The London Perl and Raku Workshop takes place on 26th Oct 2024. If your company depends on Perl, please consider sponsoring and/or attending.

NAME

Algorithm::AM::Project - Manage data used by Algorithm::AM

VERSION

version 2.36

new

Creates a new Project object. You may optionally pass in the path to the project directory, followed by any named arguments (currently only the required commas parameter is accepted).

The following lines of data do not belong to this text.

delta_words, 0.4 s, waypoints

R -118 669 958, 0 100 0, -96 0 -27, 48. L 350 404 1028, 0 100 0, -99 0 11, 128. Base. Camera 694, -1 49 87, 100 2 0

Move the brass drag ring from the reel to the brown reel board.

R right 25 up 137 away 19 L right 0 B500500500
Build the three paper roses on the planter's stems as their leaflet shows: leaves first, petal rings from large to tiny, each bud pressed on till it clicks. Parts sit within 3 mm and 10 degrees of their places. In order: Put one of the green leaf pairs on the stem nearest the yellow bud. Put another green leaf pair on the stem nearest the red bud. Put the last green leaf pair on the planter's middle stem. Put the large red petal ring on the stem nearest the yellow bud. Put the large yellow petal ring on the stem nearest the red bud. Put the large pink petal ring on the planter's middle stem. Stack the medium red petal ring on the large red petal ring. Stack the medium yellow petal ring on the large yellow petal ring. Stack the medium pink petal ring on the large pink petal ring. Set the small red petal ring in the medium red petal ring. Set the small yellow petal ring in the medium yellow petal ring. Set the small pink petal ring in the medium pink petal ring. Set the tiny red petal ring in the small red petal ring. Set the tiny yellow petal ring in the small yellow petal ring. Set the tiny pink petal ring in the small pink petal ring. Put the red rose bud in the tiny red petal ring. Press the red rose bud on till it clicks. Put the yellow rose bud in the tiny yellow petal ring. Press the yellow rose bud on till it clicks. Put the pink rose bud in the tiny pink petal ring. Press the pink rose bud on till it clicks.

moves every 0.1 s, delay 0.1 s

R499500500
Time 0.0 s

A project directory should contain the data set, the test set, and the outcome file (named, not surprisingly, data, test, and outcome). Each line of the data and test files should represent a single exemplar. The required format of each line depends on the value of the commas parameter. commas => 'yes' indicates the following style:

    outcome   ,   v a r i a b l e s   ,   spec

where commas are used to separate the outcome, exemplar variables and spec (or comment), and spaces are used to separate the exemplar variables. commas => 'no' indicates the following style:

    outcome variables spec

where spaces separate the outcome, variables and spec, and the exemplar variables are each a single character (so the above variables would still be v, a, r, etc.).

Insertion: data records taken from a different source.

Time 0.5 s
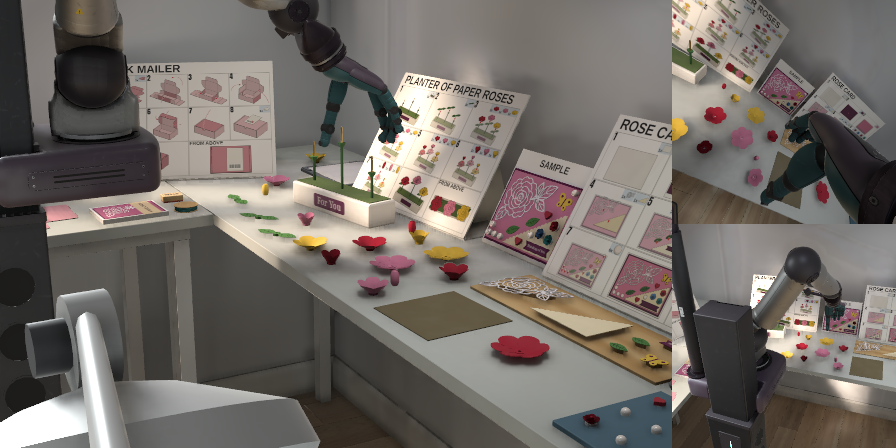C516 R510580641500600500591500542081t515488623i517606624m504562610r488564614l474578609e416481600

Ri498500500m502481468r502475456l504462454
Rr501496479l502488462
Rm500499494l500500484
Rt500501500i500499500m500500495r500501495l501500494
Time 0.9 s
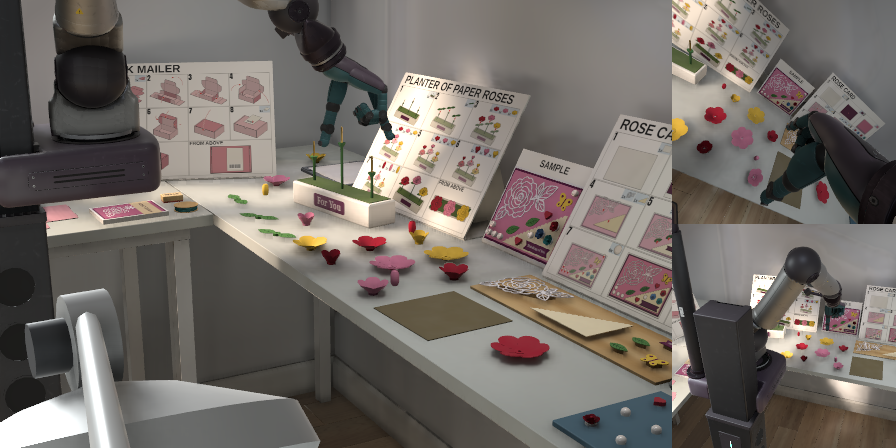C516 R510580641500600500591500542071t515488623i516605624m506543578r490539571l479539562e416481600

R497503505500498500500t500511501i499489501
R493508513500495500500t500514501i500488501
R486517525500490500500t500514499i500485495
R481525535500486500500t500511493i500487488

Any other value for the commas parameter will result in an exception.

The outcome file should have the same number of lines as the data file, and each line should have the outcome of the item on the same line in the data file. The format of the outcome file is like this:

    A V-i
    B a-oi
    C tV-si

where each line contains an outcome in a "short" and then "long" form, separated by whitespace.

If the test or outcome files are missing, the data file will be used. In the case of a missing test file, test items will be taken from the data file and each classified using all of the other items in the data set. If the outcome file is missing, the outcome strings located in the data file will be used for both long and short outcome values.

When this constructor is called, all project files are read and checked for errors. Possible errors in your files include the following:

  • Your project path does not exist or does not contain a data file.

  • The number of variables in each of the items in your test and data files are not all the same.

  • The number of items in your outcome file does not match the number of items in your data file.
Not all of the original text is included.